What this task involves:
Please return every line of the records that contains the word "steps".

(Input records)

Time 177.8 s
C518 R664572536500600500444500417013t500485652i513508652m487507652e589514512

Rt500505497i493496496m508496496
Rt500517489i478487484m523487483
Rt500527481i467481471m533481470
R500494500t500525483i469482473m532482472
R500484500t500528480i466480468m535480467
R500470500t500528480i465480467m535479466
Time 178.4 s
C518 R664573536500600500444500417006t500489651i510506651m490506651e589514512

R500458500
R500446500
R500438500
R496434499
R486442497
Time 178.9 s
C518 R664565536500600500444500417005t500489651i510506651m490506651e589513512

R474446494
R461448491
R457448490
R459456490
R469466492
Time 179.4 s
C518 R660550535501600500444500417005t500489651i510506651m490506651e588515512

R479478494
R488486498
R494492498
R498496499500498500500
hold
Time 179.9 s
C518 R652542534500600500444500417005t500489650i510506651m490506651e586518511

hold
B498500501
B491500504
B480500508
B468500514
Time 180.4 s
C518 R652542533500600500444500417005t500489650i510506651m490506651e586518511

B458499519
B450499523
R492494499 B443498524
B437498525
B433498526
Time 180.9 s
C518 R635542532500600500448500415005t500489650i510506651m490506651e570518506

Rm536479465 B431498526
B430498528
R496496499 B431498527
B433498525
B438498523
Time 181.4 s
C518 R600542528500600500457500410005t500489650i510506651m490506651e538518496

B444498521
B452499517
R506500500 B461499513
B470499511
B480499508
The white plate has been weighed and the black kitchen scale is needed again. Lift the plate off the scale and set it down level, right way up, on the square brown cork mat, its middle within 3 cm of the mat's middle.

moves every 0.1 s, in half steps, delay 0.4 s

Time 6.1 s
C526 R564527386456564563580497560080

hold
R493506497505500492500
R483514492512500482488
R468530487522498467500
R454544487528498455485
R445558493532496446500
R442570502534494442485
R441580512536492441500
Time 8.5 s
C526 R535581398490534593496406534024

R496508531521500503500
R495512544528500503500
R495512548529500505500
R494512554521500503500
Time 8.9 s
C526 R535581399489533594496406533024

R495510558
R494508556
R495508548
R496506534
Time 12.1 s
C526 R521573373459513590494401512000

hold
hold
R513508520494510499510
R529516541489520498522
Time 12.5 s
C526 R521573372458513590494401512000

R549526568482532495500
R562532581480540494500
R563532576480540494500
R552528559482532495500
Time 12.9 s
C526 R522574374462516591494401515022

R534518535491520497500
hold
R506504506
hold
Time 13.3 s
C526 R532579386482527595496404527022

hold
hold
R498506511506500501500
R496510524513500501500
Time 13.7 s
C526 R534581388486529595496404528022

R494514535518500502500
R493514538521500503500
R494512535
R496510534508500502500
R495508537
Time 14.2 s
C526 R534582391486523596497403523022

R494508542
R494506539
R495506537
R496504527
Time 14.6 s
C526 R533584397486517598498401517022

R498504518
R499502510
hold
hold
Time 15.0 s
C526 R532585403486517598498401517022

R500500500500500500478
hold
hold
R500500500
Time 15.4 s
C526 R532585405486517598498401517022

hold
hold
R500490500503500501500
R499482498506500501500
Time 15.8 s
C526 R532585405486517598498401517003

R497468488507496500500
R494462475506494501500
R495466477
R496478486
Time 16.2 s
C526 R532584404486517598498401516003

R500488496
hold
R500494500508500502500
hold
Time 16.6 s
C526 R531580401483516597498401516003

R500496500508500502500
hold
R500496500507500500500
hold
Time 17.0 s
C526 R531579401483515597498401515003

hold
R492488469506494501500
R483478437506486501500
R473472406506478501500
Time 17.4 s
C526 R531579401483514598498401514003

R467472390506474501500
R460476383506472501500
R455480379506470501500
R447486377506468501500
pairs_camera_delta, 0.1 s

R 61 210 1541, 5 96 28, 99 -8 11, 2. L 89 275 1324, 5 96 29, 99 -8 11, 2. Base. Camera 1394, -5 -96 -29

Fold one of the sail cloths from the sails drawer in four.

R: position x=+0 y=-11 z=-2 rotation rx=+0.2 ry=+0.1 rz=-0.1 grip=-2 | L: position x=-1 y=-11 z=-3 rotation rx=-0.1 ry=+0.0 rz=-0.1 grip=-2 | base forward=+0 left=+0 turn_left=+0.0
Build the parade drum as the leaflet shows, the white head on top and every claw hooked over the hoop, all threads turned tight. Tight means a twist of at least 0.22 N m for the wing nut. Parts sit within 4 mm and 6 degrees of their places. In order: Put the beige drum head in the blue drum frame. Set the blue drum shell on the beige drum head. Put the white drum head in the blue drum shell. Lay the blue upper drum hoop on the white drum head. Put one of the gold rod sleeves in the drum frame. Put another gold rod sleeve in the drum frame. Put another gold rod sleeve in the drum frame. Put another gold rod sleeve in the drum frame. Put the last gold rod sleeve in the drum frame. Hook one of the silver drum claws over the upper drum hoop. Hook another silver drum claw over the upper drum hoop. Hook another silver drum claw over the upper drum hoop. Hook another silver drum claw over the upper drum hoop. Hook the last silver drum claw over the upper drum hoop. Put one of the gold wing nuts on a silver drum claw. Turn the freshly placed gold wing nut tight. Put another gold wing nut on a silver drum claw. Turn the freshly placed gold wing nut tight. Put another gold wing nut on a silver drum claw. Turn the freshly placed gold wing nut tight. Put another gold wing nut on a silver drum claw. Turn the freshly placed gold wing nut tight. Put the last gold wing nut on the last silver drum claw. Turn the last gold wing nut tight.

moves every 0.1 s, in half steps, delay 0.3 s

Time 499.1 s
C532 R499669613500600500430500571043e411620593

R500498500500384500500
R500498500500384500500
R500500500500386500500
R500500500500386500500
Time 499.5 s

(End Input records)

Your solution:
moves every 0.1 s, in half steps, delay 0.4 s
moves every 0.1 s, in half steps, delay 0.3 s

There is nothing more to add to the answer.